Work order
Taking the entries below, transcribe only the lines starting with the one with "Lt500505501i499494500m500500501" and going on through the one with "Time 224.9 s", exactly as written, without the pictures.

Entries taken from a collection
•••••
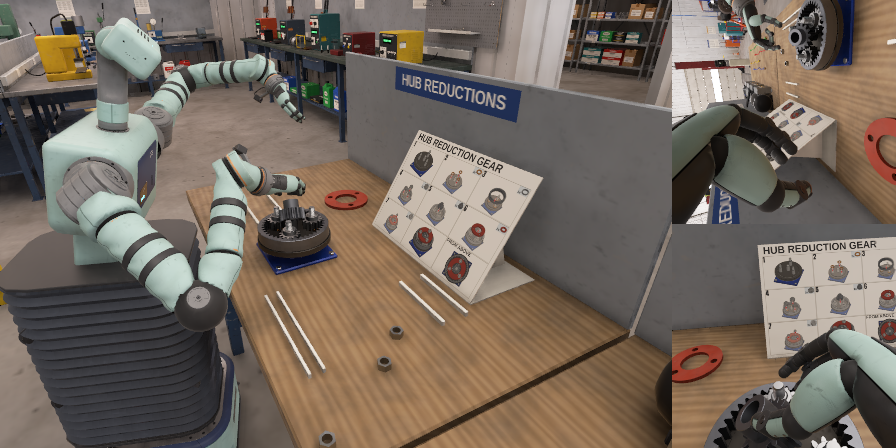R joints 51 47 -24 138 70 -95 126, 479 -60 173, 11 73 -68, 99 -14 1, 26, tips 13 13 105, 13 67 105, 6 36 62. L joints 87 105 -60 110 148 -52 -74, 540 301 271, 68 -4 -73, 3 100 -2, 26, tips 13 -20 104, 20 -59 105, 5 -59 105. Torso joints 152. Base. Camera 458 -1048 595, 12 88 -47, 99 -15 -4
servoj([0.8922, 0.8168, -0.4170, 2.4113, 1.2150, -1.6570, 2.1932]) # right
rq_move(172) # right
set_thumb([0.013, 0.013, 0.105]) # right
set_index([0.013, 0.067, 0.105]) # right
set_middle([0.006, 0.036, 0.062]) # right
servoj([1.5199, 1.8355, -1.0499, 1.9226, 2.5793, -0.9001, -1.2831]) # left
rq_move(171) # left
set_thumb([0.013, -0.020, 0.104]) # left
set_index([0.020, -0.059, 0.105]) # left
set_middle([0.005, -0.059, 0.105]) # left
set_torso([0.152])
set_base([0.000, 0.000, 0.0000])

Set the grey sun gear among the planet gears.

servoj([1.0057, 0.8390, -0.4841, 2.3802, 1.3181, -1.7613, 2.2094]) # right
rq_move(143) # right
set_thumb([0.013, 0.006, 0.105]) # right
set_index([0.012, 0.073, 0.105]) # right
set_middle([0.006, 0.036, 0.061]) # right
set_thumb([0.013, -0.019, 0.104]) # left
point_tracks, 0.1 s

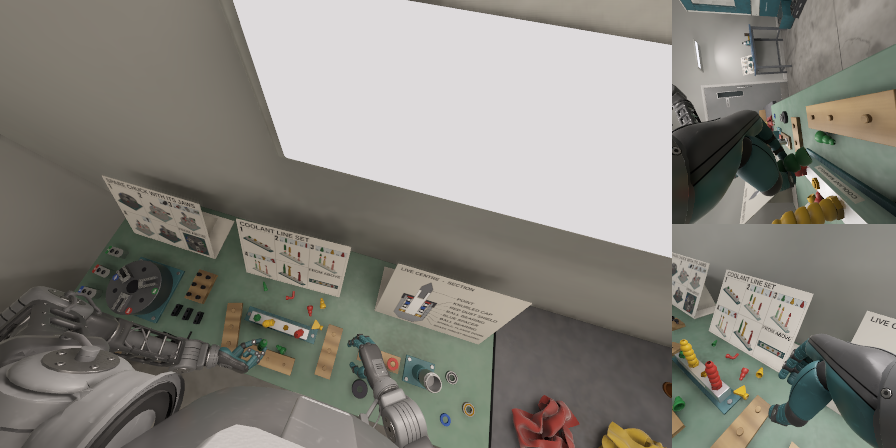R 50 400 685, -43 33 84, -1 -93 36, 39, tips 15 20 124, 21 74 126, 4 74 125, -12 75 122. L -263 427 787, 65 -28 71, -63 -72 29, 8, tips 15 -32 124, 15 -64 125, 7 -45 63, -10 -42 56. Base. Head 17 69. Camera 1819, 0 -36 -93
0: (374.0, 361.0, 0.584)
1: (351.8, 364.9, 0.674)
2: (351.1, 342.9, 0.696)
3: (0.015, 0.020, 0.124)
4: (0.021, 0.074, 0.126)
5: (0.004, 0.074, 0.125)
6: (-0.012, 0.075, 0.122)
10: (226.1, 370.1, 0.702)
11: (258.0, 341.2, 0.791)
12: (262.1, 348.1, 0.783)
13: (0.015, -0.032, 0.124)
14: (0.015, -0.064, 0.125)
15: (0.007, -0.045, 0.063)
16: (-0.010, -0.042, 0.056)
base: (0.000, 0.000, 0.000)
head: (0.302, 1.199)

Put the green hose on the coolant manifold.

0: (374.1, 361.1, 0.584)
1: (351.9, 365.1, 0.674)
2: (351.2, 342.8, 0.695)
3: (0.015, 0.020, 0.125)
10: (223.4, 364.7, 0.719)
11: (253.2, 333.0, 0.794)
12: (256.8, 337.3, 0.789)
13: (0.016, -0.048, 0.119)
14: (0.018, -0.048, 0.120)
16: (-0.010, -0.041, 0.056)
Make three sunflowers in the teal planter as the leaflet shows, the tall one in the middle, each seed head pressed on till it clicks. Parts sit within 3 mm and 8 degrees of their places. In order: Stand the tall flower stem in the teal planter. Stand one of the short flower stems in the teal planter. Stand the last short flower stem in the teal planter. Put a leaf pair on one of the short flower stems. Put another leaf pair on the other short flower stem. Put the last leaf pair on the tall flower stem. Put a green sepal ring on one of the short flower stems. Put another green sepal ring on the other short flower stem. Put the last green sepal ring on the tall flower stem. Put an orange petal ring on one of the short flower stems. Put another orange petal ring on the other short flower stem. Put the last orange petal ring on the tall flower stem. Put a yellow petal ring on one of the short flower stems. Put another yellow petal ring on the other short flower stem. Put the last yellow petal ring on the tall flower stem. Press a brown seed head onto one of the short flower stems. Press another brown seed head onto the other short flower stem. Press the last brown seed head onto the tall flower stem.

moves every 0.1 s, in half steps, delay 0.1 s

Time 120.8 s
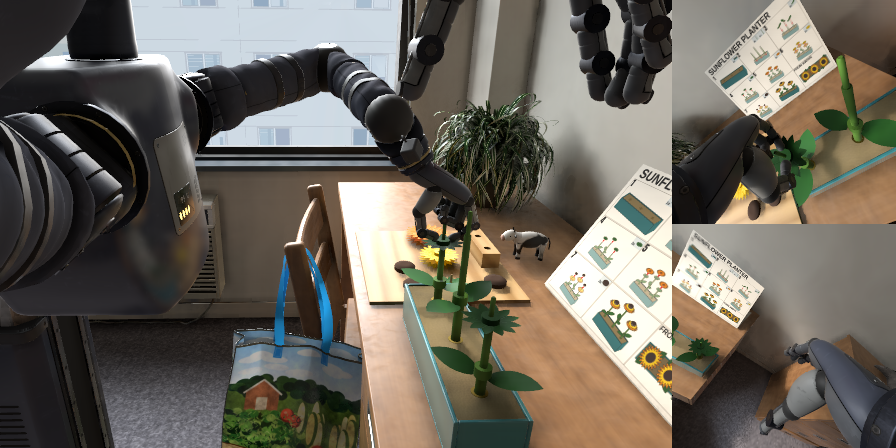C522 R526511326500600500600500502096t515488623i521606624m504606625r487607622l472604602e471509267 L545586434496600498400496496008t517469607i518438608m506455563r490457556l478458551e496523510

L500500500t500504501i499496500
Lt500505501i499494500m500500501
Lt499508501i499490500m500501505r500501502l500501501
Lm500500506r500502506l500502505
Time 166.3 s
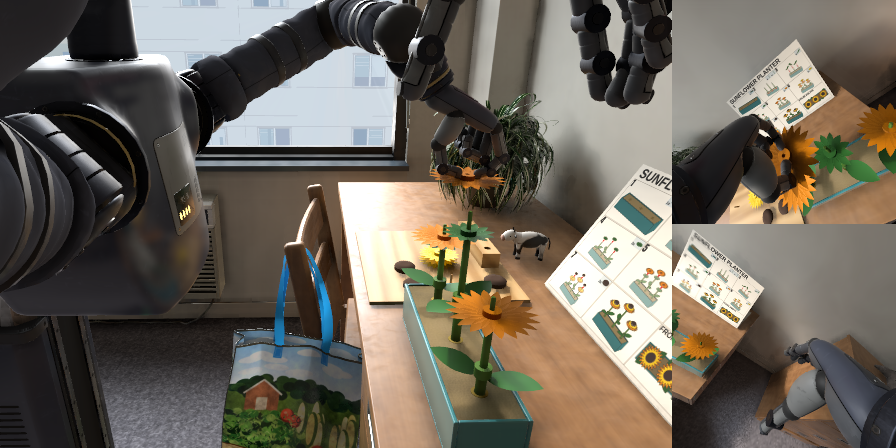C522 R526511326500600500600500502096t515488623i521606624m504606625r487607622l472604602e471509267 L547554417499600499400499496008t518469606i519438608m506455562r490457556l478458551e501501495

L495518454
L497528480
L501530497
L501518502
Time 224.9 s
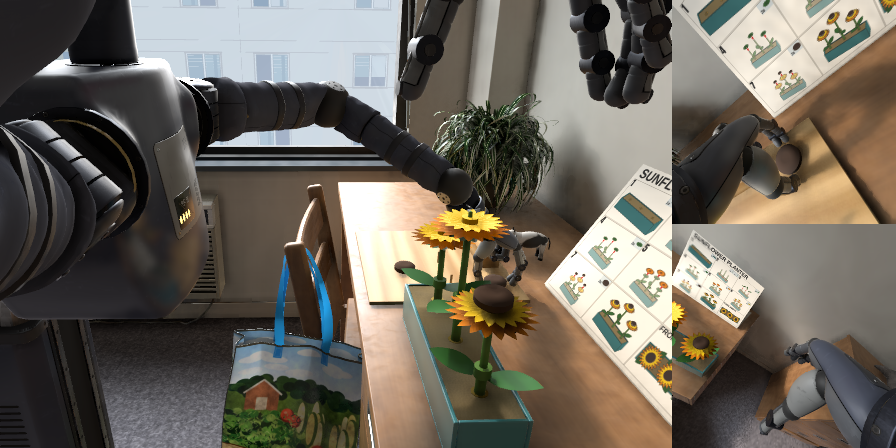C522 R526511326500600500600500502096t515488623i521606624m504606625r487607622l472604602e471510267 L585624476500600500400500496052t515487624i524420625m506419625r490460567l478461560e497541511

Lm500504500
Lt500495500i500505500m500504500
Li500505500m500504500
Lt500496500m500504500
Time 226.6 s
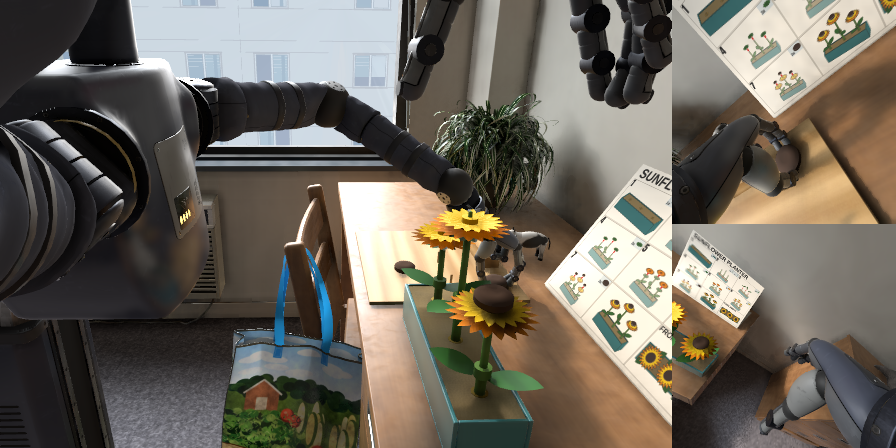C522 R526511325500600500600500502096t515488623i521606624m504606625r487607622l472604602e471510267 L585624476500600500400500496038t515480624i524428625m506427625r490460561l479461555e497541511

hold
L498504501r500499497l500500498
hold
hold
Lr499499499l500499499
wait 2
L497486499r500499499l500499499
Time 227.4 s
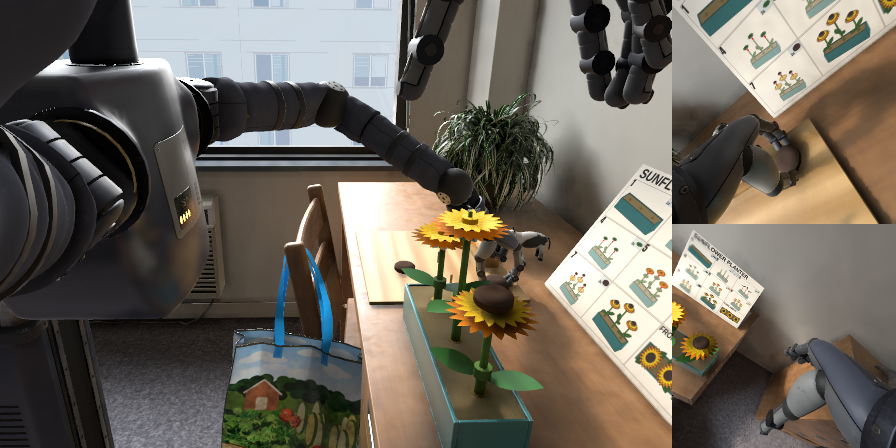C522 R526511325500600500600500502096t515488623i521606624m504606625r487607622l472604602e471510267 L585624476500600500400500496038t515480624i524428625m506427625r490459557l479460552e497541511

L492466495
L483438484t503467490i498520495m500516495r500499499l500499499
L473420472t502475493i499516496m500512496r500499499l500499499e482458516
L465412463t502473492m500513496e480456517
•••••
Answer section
Lt500505501i499494500m500500501
Lt499508501i499490500m500501505r500501502l500501501
Lm500500506r500502506l500502505
Time 166.3 s
C522 R526511326500600500600500502096t515488623i521606624m504606625r487607622l472604602e471509267 L547554417499600499400499496008t518469606i519438608m506455562r490457556l478458551e501501495

L495518454
L497528480
L501530497
L501518502
Time 224.9 s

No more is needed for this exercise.